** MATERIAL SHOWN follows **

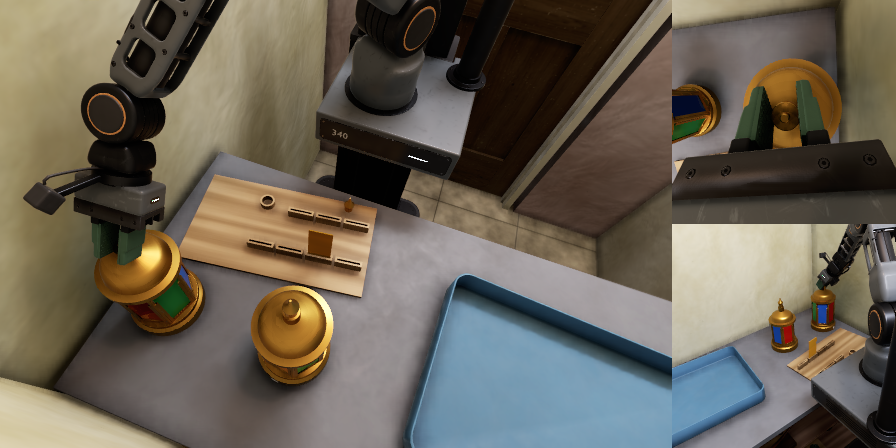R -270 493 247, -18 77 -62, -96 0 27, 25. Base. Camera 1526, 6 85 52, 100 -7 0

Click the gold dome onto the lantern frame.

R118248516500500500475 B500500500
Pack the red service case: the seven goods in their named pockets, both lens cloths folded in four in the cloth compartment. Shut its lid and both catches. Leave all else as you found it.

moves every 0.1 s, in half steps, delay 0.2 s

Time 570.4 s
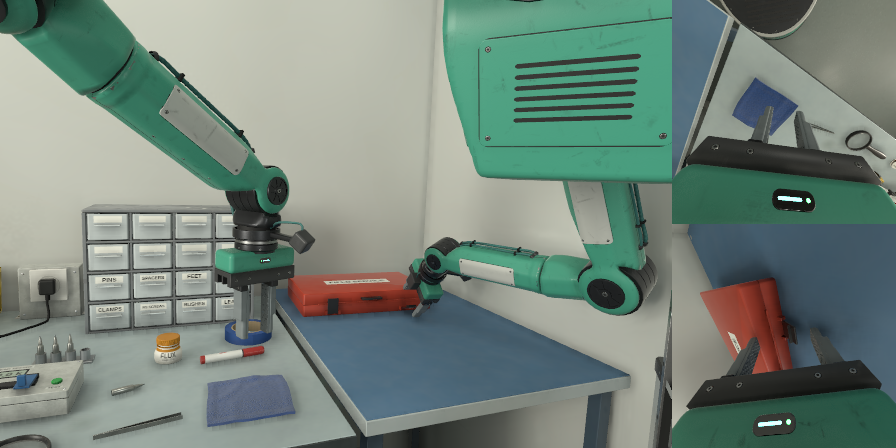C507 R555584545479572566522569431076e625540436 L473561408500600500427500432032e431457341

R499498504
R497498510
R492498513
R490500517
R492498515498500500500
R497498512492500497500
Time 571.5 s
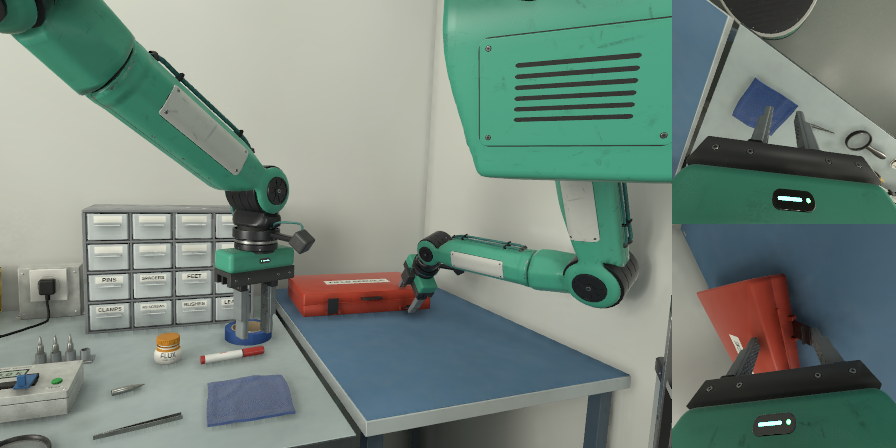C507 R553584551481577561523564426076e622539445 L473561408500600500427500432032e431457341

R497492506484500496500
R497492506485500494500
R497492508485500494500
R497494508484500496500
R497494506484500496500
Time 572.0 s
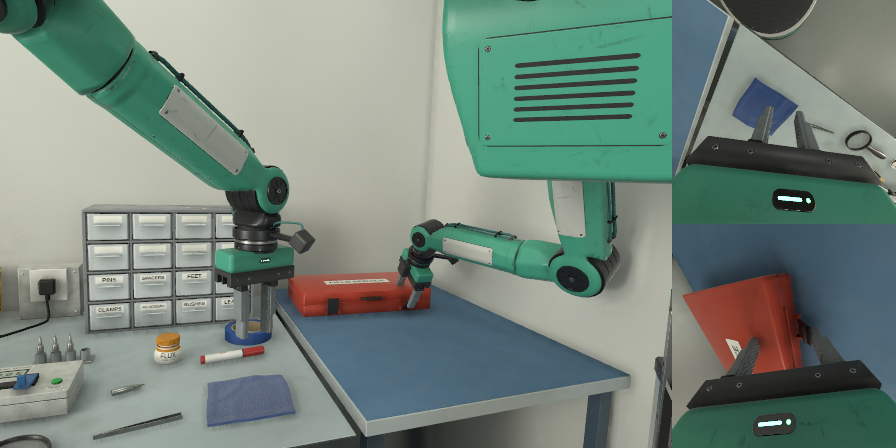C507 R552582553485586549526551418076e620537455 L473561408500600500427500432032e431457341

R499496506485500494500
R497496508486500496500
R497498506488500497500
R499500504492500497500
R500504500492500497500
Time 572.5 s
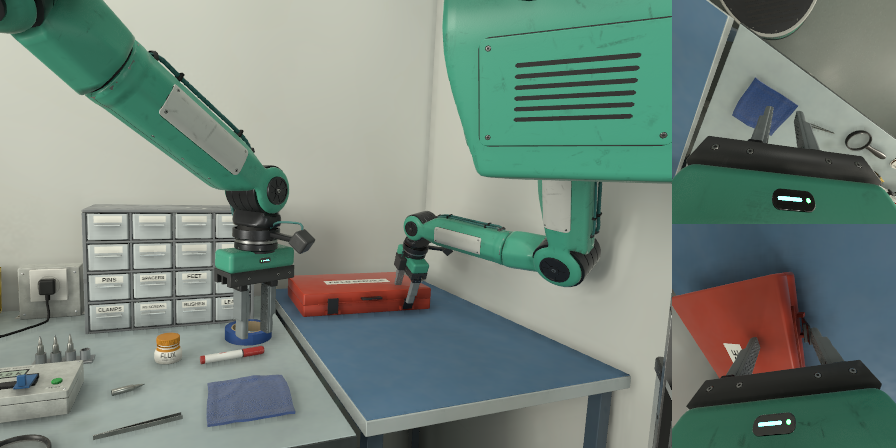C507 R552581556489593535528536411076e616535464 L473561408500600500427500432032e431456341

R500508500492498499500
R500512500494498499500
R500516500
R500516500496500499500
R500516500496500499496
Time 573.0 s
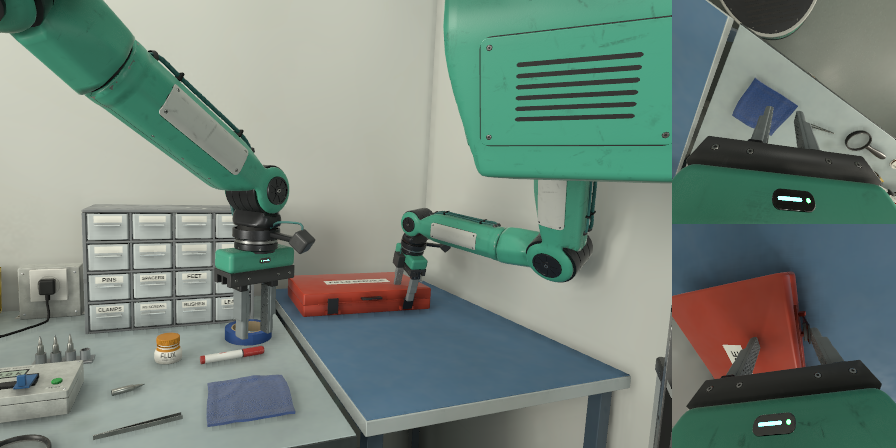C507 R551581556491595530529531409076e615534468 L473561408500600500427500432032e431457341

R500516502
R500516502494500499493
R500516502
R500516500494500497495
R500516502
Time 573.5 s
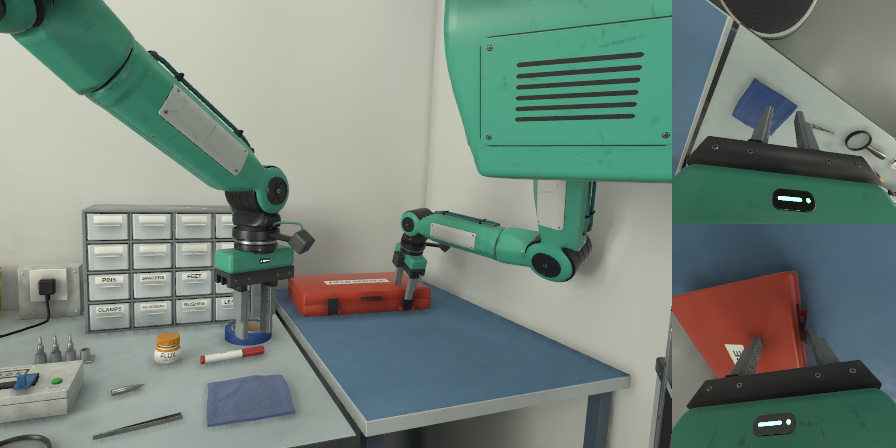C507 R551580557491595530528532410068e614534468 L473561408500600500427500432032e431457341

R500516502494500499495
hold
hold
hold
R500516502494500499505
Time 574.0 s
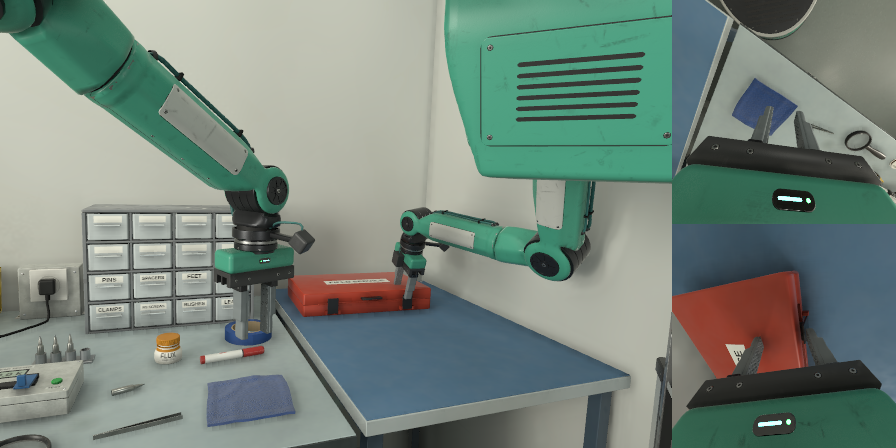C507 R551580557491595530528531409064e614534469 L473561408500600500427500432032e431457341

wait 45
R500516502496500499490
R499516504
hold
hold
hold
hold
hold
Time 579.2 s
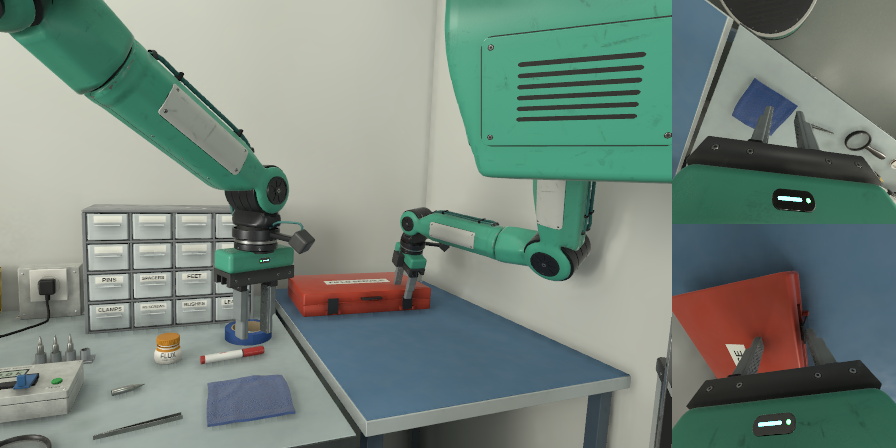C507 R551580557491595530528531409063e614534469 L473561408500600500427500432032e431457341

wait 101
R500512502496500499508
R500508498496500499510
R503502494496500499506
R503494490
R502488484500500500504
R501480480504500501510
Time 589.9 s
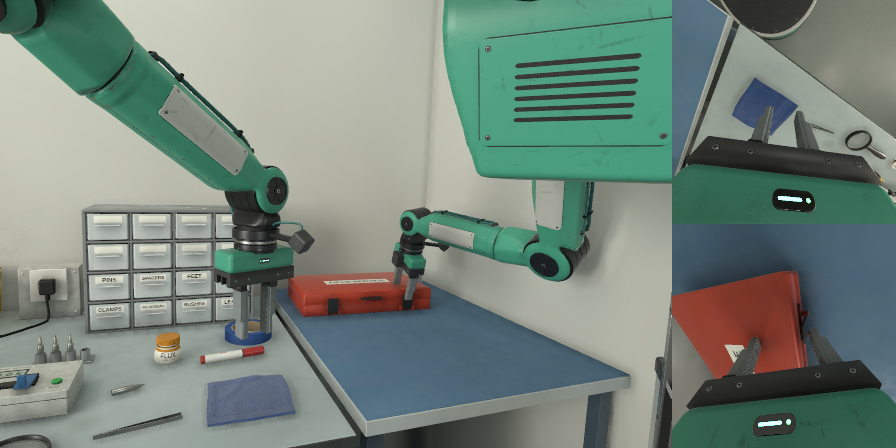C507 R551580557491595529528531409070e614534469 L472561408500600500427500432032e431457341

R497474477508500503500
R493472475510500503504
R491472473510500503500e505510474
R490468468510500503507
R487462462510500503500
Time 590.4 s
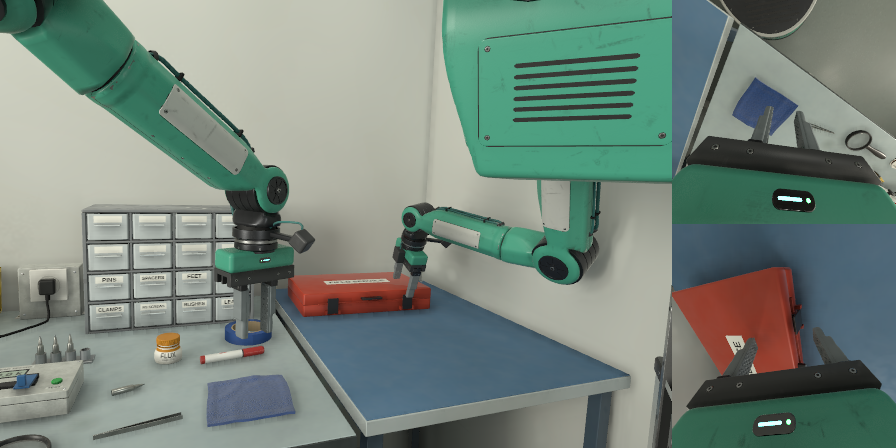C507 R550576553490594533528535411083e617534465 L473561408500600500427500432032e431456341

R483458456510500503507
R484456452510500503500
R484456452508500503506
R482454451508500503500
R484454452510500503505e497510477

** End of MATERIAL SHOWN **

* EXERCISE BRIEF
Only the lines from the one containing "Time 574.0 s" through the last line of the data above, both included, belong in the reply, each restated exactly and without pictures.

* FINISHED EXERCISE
Time 574.0 s
C507 R551580557491595530528531409064e614534469 L473561408500600500427500432032e431457341

wait 45
R500516502496500499490
R499516504
hold
hold
hold
hold
hold
Time 579.2 s
C507 R551580557491595530528531409063e614534469 L473561408500600500427500432032e431457341

wait 101
R500512502496500499508
R500508498496500499510
R503502494496500499506
R503494490
R502488484500500500504
R501480480504500501510
Time 589.9 s
C507 R551580557491595529528531409070e614534469 L472561408500600500427500432032e431457341

R497474477508500503500
R493472475510500503504
R491472473510500503500e505510474
R490468468510500503507
R487462462510500503500
Time 590.4 s
C507 R550576553490594533528535411083e617534465 L473561408500600500427500432032e431456341

R483458456510500503507
R484456452510500503500
R484456452508500503506
R482454451508500503500
R484454452510500503505e497510477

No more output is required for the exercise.